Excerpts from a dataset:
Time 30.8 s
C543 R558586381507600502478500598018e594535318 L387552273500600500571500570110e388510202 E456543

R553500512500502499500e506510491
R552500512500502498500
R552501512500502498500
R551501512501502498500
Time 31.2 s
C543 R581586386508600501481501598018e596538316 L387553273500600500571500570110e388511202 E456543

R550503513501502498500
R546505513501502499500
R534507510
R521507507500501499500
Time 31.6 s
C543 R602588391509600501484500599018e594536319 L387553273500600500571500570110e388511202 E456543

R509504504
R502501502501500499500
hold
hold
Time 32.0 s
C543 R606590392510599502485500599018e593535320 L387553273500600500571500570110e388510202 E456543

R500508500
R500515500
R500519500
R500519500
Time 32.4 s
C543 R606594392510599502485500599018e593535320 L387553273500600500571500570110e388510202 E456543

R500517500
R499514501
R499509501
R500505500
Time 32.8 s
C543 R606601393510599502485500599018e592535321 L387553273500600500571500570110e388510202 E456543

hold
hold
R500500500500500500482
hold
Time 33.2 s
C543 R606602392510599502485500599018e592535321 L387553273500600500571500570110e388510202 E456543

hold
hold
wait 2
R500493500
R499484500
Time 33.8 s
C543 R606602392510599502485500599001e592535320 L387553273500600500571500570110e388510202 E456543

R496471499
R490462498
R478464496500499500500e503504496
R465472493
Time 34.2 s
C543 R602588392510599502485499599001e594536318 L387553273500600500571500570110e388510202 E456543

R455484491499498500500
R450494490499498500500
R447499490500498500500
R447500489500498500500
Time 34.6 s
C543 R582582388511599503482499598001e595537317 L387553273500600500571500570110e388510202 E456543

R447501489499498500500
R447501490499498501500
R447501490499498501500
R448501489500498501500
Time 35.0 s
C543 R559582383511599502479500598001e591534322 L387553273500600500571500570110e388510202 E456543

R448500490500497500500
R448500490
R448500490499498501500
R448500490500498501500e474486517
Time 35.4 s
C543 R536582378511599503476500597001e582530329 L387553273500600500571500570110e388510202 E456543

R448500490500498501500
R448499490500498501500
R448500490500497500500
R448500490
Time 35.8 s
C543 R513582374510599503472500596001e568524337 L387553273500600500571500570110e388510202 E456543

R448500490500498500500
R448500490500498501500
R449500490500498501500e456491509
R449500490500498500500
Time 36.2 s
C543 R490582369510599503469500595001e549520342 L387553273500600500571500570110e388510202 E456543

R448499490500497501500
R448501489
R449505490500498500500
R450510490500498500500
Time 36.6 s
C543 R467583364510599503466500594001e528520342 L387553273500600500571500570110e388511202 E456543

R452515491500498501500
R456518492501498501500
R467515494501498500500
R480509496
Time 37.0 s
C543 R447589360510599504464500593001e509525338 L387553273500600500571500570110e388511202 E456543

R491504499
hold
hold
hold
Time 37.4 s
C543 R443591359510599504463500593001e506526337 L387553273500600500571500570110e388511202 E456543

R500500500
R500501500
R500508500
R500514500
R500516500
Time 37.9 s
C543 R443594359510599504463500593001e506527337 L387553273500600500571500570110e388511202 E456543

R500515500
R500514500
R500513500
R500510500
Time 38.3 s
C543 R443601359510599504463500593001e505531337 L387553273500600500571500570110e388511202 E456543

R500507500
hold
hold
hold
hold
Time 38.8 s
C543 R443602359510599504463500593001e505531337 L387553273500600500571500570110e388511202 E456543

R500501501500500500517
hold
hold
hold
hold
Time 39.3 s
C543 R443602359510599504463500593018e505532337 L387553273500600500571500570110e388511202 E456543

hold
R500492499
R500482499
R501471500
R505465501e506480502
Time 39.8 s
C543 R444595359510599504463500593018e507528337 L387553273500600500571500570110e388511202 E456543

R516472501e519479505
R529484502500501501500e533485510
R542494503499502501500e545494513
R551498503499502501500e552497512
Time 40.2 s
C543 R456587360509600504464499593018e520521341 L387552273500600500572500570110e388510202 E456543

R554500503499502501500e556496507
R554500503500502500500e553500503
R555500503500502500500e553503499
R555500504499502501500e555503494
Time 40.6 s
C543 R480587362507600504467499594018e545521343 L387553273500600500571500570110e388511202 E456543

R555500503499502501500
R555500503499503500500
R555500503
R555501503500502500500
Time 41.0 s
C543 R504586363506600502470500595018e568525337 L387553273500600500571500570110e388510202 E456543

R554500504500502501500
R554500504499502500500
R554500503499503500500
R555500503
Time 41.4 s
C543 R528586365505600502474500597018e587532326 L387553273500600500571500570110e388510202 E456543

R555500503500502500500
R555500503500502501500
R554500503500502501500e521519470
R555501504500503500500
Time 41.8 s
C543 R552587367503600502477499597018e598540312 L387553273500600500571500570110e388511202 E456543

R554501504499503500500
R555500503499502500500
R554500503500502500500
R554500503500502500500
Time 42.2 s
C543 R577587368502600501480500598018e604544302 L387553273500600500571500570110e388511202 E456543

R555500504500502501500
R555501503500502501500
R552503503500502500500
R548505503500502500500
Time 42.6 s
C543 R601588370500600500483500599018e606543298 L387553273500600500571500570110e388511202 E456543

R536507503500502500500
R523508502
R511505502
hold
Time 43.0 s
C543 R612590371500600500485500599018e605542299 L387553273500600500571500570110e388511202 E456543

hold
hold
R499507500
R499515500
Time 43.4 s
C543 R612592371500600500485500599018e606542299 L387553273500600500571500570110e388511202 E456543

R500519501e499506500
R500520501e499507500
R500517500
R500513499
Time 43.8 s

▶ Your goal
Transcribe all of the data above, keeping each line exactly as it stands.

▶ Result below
Time 30.8 s
C543 R558586381507600502478500598018e594535318 L387552273500600500571500570110e388510202 E456543

R553500512500502499500e506510491
R552500512500502498500
R552501512500502498500
R551501512501502498500
Time 31.2 s
C543 R581586386508600501481501598018e596538316 L387553273500600500571500570110e388511202 E456543

R550503513501502498500
R546505513501502499500
R534507510
R521507507500501499500
Time 31.6 s
C543 R602588391509600501484500599018e594536319 L387553273500600500571500570110e388511202 E456543

R509504504
R502501502501500499500
hold
hold
Time 32.0 s
C543 R606590392510599502485500599018e593535320 L387553273500600500571500570110e388510202 E456543

R500508500
R500515500
R500519500
R500519500
Time 32.4 s
C543 R606594392510599502485500599018e593535320 L387553273500600500571500570110e388510202 E456543

R500517500
R499514501
R499509501
R500505500
Time 32.8 s
C543 R606601393510599502485500599018e592535321 L387553273500600500571500570110e388510202 E456543

hold
hold
R500500500500500500482
hold
Time 33.2 s
C543 R606602392510599502485500599018e592535321 L387553273500600500571500570110e388510202 E456543

hold
hold
wait 2
R500493500
R499484500
Time 33.8 s
C543 R606602392510599502485500599001e592535320 L387553273500600500571500570110e388510202 E456543

R496471499
R490462498
R478464496500499500500e503504496
R465472493
Time 34.2 s
C543 R602588392510599502485499599001e594536318 L387553273500600500571500570110e388510202 E456543

R455484491499498500500
R450494490499498500500
R447499490500498500500
R447500489500498500500
Time 34.6 s
C543 R582582388511599503482499598001e595537317 L387553273500600500571500570110e388510202 E456543

R447501489499498500500
R447501490499498501500
R447501490499498501500
R448501489500498501500
Time 35.0 s
C543 R559582383511599502479500598001e591534322 L387553273500600500571500570110e388510202 E456543

R448500490500497500500
R448500490
R448500490499498501500
R448500490500498501500e474486517
Time 35.4 s
C543 R536582378511599503476500597001e582530329 L387553273500600500571500570110e388510202 E456543

R448500490500498501500
R448499490500498501500
R448500490500497500500
R448500490
Time 35.8 s
C543 R513582374510599503472500596001e568524337 L387553273500600500571500570110e388510202 E456543

R448500490500498500500
R448500490500498501500
R449500490500498501500e456491509
R449500490500498500500
Time 36.2 s
C543 R490582369510599503469500595001e549520342 L387553273500600500571500570110e388510202 E456543

R448499490500497501500
R448501489
R449505490500498500500
R450510490500498500500
Time 36.6 s
C543 R467583364510599503466500594001e528520342 L387553273500600500571500570110e388511202 E456543

R452515491500498501500
R456518492501498501500
R467515494501498500500
R480509496
Time 37.0 s
C543 R447589360510599504464500593001e509525338 L387553273500600500571500570110e388511202 E456543

R491504499
hold
hold
hold
Time 37.4 s
C543 R443591359510599504463500593001e506526337 L387553273500600500571500570110e388511202 E456543

R500500500
R500501500
R500508500
R500514500
R500516500
Time 37.9 s
C543 R443594359510599504463500593001e506527337 L387553273500600500571500570110e388511202 E456543

R500515500
R500514500
R500513500
R500510500
Time 38.3 s
C543 R443601359510599504463500593001e505531337 L387553273500600500571500570110e388511202 E456543

R500507500
hold
hold
hold
hold
Time 38.8 s
C543 R443602359510599504463500593001e505531337 L387553273500600500571500570110e388511202 E456543

R500501501500500500517
hold
hold
hold
hold
Time 39.3 s
C543 R443602359510599504463500593018e505532337 L387553273500600500571500570110e388511202 E456543

hold
R500492499
R500482499
R501471500
R505465501e506480502
Time 39.8 s
C543 R444595359510599504463500593018e507528337 L387553273500600500571500570110e388511202 E456543

R516472501e519479505
R529484502500501501500e533485510
R542494503499502501500e545494513
R551498503499502501500e552497512
Time 40.2 s
C543 R456587360509600504464499593018e520521341 L387552273500600500572500570110e388510202 E456543

R554500503499502501500e556496507
R554500503500502500500e553500503
R555500503500502500500e553503499
R555500504499502501500e555503494
Time 40.6 s
C543 R480587362507600504467499594018e545521343 L387553273500600500571500570110e388511202 E456543

R555500503499502501500
R555500503499503500500
R555500503
R555501503500502500500
Time 41.0 s
C543 R504586363506600502470500595018e568525337 L387553273500600500571500570110e388510202 E456543

R554500504500502501500
R554500504499502500500
R554500503499503500500
R555500503
Time 41.4 s
C543 R528586365505600502474500597018e587532326 L387553273500600500571500570110e388510202 E456543

R555500503500502500500
R555500503500502501500
R554500503500502501500e521519470
R555501504500503500500
Time 41.8 s
C543 R552587367503600502477499597018e598540312 L387553273500600500571500570110e388511202 E456543

R554501504499503500500
R555500503499502500500
R554500503500502500500
R554500503500502500500
Time 42.2 s
C543 R577587368502600501480500598018e604544302 L387553273500600500571500570110e388511202 E456543

R555500504500502501500
R555501503500502501500
R552503503500502500500
R548505503500502500500
Time 42.6 s
C543 R601588370500600500483500599018e606543298 L387553273500600500571500570110e388511202 E456543

R536507503500502500500
R523508502
R511505502
hold
Time 43.0 s
C543 R612590371500600500485500599018e605542299 L387553273500600500571500570110e388511202 E456543

hold
hold
R499507500
R499515500
Time 43.4 s
C543 R612592371500600500485500599018e606542299 L387553273500600500571500570110e388511202 E456543

R500519501e499506500
R500520501e499507500
R500517500
R500513499
Time 43.8 s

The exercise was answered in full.